INSERT INTO default VALUES (“doc1”, {“address”: “1234 First Street”, “city”: "San Francisco, “state”: “CA”, “zipcode” : 91234});
CREATE INDEX ix1 ON default(zipcode);
CREATE INDEX ix2 ON default(city);
SELECT META().id, city, zipcode FROM default WHERE city=“San Francisco” AND zipcode = 91234;

Above query can use index

  • ix1 only
  • ix2 only
  • ix1, ix2 and do IntersectScan due to AND clause

As ix1 has zipcode, META().id and ix2 has city and META().id , Query use zipcode, city, META().id .
Query can’t use multiple indexes(ix1,ix2) combine the values from different sources and produce covered query .Due to each index maintained independently , asynchronously.

  • Time T1 : The document is what described above.
  • Index ix1, ix2 also upto time T1
  • Query issued it can produce right results.
  • At Time T2 User updated zipcode = 81234, city = “New York”;
  • Index ix1 still at time T1, ix2 is Fast Time T2
  • Now issue following query it gets results with city =“New York”:, zipcdoe = 91234.
  • SELECT META().id, city, zipcode FROM default WHERE city=“New York” AND zipcode = 91234;

At any given time there is no document that has value of city=“New York” AND zipcode = 91234.
By combining the documents from different sources atomicity of the document will be lost.

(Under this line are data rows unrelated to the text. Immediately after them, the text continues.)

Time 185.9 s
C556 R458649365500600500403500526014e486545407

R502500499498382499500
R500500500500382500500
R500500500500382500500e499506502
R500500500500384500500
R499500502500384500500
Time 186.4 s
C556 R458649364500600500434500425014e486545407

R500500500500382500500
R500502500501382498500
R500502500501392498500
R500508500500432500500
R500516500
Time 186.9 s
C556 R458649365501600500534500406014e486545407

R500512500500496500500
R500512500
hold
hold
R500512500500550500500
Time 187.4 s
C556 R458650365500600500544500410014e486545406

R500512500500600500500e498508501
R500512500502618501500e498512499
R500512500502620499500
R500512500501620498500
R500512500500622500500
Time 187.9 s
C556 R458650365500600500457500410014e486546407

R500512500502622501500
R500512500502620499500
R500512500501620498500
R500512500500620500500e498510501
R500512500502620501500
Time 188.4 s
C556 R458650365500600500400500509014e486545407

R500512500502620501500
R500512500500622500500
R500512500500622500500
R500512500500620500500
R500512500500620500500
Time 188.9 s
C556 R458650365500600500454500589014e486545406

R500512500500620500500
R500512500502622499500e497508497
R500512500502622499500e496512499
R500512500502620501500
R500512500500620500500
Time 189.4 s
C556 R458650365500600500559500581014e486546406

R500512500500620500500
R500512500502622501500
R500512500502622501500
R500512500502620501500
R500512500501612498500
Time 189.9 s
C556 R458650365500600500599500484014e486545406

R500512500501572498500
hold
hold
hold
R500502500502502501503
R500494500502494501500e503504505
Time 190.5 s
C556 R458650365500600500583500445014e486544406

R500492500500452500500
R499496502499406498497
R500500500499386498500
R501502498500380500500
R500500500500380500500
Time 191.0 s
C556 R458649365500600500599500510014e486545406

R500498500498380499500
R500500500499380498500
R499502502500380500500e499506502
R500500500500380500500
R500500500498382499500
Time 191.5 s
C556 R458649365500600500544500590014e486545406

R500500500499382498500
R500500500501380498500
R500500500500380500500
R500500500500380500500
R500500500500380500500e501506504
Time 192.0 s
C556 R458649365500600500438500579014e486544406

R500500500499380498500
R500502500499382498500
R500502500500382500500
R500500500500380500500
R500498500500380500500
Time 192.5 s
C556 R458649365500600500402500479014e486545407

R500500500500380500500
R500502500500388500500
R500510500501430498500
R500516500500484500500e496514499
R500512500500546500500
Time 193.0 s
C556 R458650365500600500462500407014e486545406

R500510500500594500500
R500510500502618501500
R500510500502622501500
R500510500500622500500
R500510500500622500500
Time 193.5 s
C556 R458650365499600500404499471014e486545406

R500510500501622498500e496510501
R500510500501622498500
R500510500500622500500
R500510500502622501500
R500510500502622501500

Intersect scan result in false positives, Due to that N1QL Fetch the document and re-applying predicates.

If you really Interested only document key with covering on intersectScan .
Use Two independent queries with SET Operator INTERSECT, UNION.

SELECT META().id FROM default WHERE city = "San Francisco" 
SELECT META().id FROM default WHERE zipcode = 91234;

Thank you, again. This is VERY much appreciated.